By far the best of all solar energy storage methods are those that use batteries.
Lithium-ion batteries
Lead-acid batteries have been popular for years and have found many applications in solar energy storage systems. The attraction is that they are the cheapest option for solar energy storage, but they have short working lives. Also, only a relatively low percentage of energy stored in a lead-acid battery can be used, regular maintenance is required, and external venting is mandatory, which limits installation options.
By contrast, compared with lead-acid, Lithium-ion (Li-ion) batteries are recognised as offering the best option for solar energy storage batteries. These high-density, lightweight, low maintenance batteries with a small footprint are the kind that are in our mobile phones and other portable equipment. They are reliable and offer better and sustained performance over their lifetime. Li-ion batteries now represent a highly cost-effective means of solar energy storage, not least because they offer a longer cycle life and superior depth of discharge (DoD).
Advantages of combining storage and solar
Solar power offers a sustainable way of delivering electricity to homes, offices, and factories for the future, but without solar energy storage systems, the full benefits of solar power can never be realised. As we know, there are many times during the day when solar production is at a low level but demand for energy is high. For example, in those dark evenings when energy is needed for lights or to power construction operations or events. In short, Lithium-ion energy storage systems enable powerful solar energy to be accessed when required rather than when it is generated.

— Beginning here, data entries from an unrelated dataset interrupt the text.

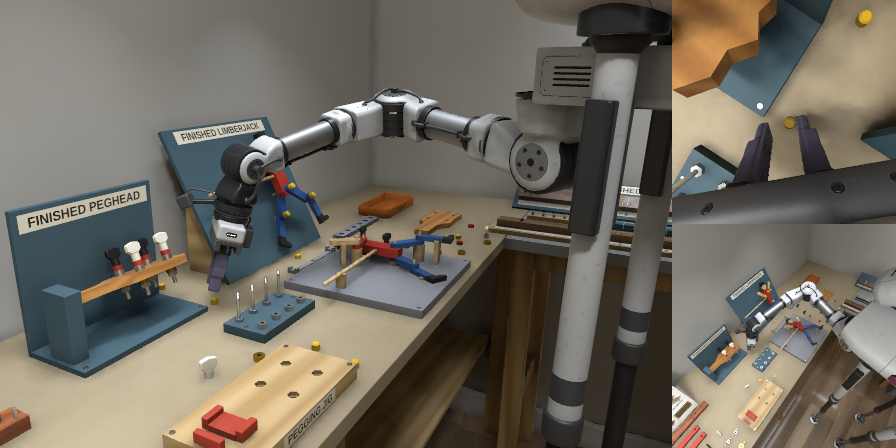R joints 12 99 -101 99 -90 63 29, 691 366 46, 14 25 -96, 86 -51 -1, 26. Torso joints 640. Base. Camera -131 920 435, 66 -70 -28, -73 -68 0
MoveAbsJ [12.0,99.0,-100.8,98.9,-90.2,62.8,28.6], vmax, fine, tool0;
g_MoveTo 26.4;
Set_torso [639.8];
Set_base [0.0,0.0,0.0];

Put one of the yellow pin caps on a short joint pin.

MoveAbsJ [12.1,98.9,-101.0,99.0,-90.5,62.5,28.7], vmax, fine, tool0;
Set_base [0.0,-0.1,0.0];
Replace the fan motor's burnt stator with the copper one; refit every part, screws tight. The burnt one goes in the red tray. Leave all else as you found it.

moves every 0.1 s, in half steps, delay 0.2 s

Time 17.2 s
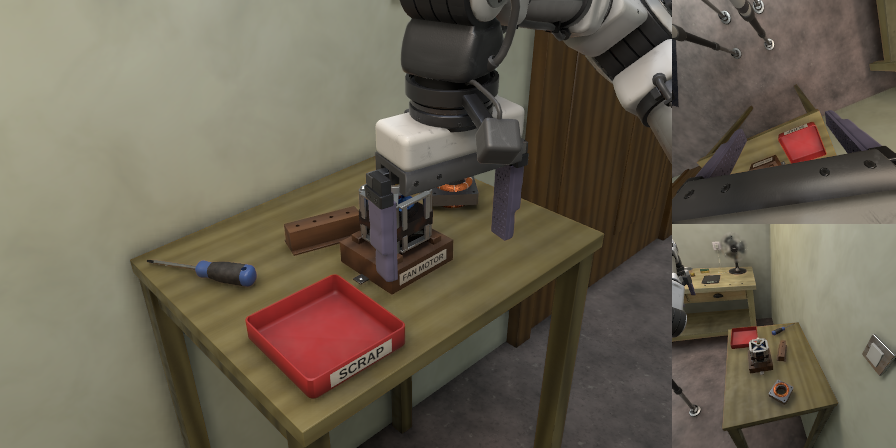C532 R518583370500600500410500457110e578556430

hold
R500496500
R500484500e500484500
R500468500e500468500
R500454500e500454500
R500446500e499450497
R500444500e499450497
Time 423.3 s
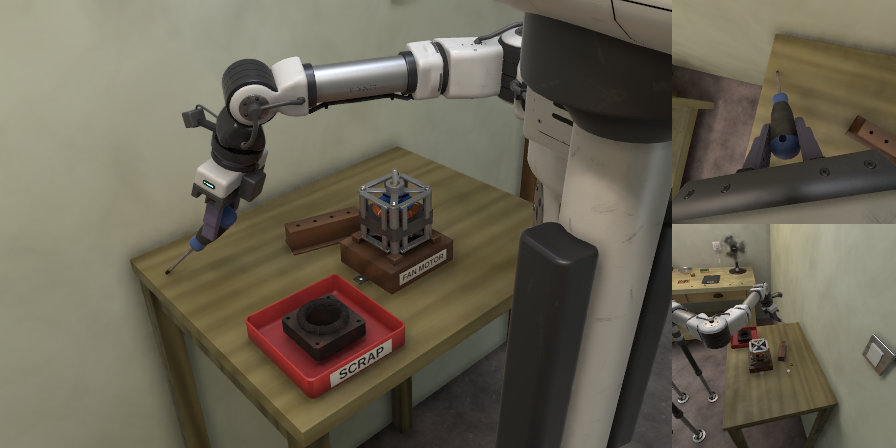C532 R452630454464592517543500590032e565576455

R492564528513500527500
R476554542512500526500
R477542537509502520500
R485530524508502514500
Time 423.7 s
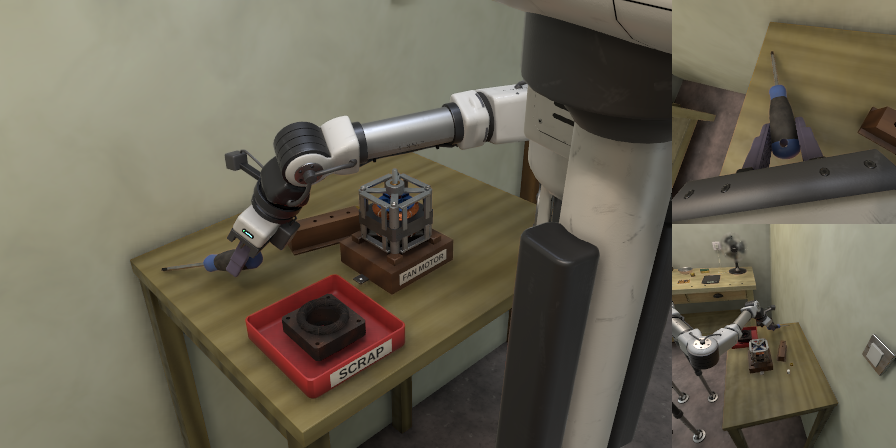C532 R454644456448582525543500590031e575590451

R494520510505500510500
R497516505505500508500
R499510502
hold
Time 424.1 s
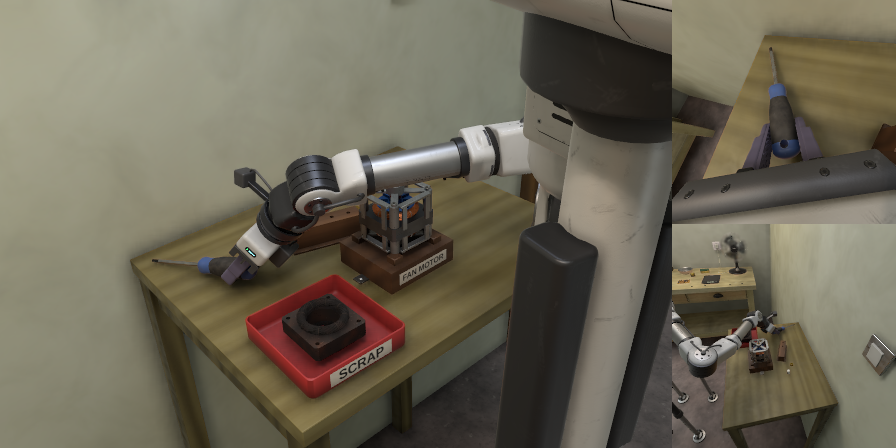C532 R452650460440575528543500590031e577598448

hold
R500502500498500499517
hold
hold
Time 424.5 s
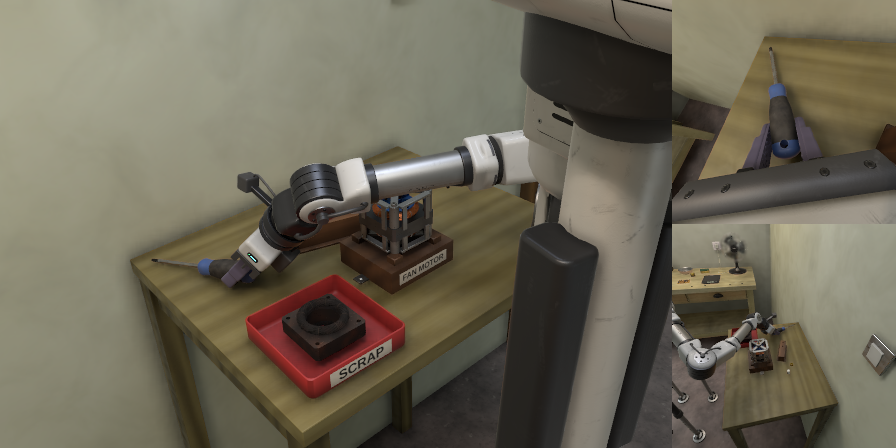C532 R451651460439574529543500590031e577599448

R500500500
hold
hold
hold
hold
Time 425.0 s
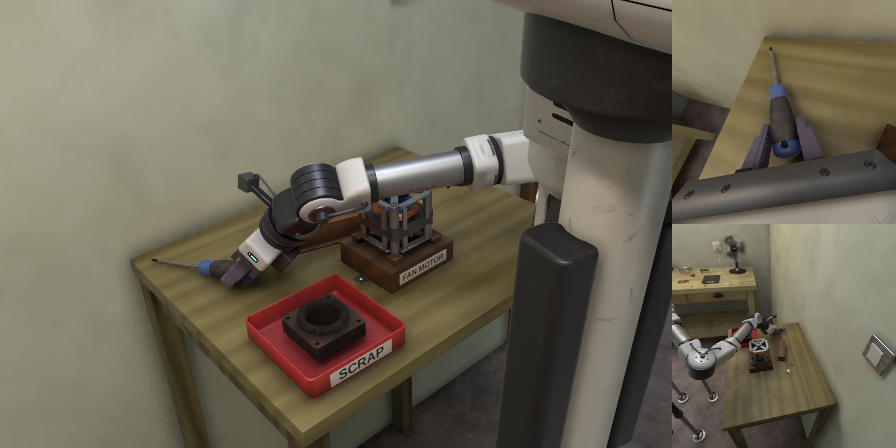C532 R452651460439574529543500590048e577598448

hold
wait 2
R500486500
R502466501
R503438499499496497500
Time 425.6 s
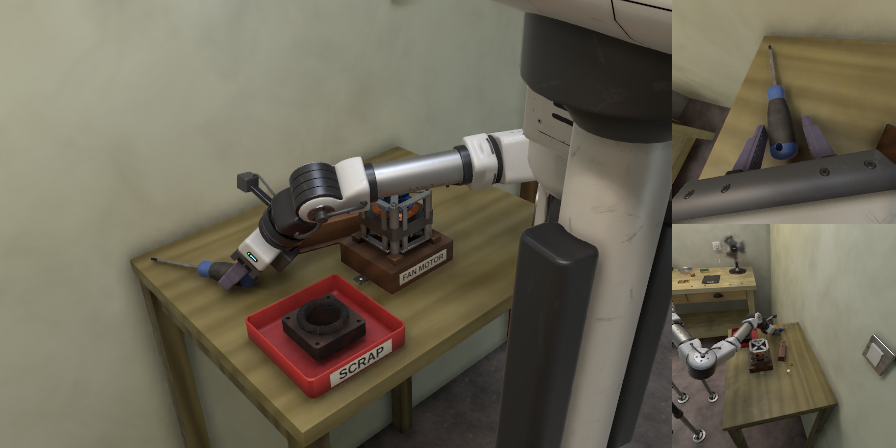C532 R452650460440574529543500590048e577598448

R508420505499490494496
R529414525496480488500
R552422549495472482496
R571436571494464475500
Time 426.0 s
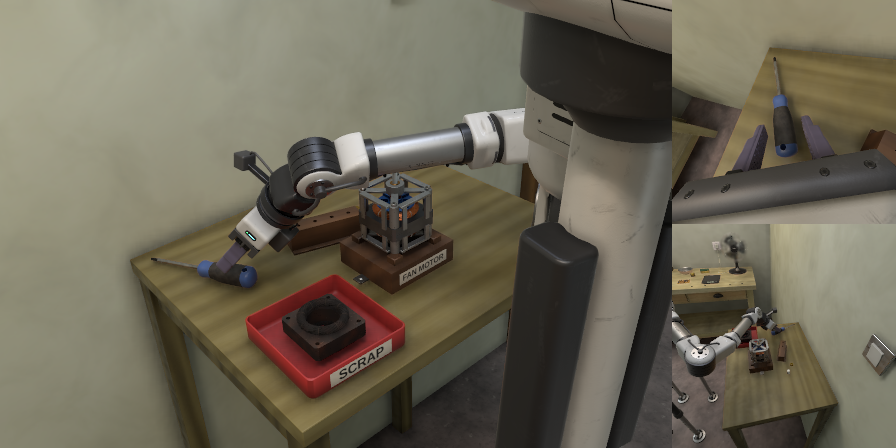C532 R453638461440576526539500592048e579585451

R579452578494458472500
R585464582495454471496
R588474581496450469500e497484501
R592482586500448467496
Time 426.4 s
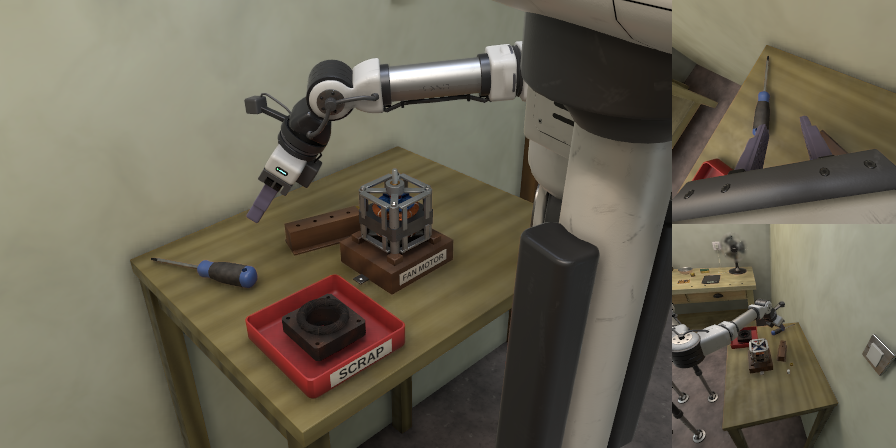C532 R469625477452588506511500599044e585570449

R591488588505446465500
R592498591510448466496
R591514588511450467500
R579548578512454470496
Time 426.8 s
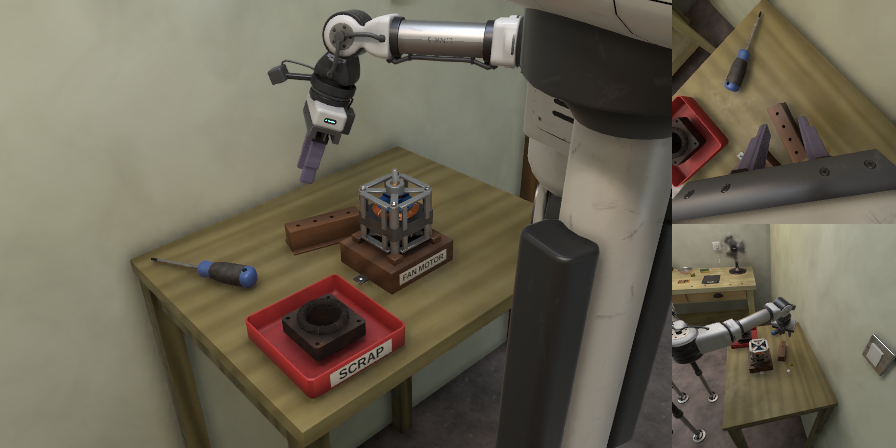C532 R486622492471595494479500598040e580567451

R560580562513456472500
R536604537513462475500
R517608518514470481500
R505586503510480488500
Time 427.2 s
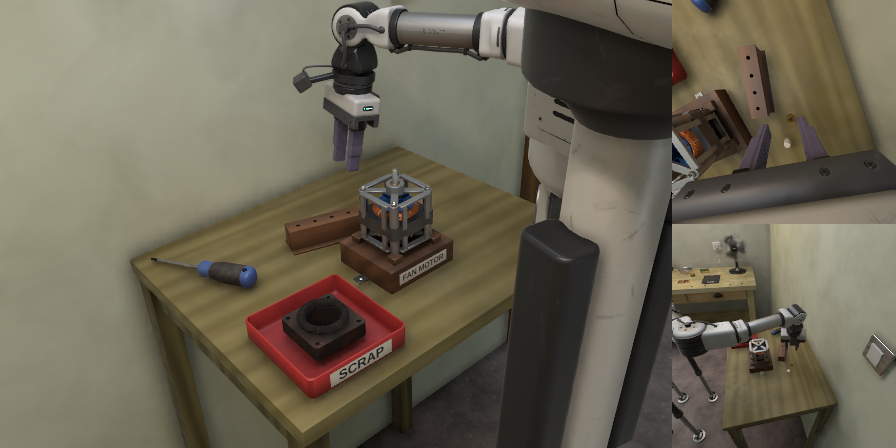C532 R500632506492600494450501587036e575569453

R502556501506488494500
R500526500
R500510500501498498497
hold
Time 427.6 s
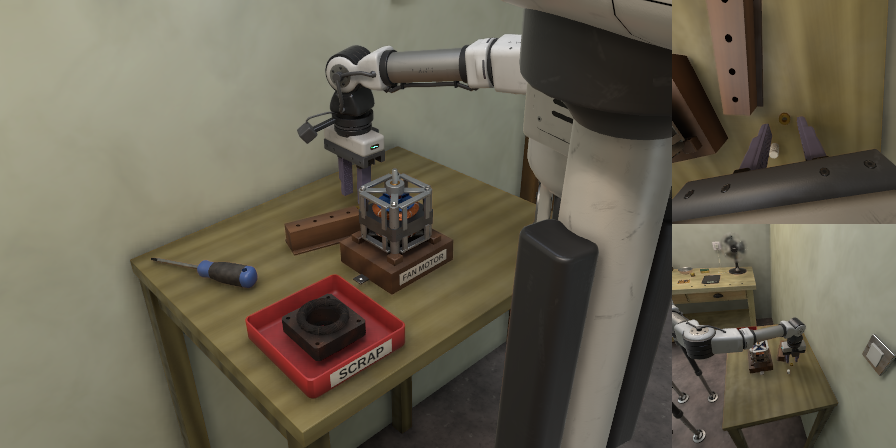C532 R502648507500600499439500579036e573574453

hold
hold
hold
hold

Solar energy storage systems are expensive? How much do they cost?
Photovoltaic panels can be expensive to acquire and install – actual costs depend on size of installation – so it is essential to draw out the maximum energy by connecting them to a solar energy storage system based on the very latest technology. This will ensure any photovoltaic installation operates as efficiently and cost-effectively as possible.
Relying on Li-ion energy storage systems, like Atlas Copco ZBC and ZBP models, allows users to keep costs down, with instant access to power, while achieving unrivalled levels of sustainability. These innovative energy storage solutions – which can provide over 12 hours of power from a single charge – are capable of minimising operational costs as well as Total Cost of Ownership (TCO). In addition, Atlas Copco’s energy storage systems combined with solar energy represent a 100% renewable solution.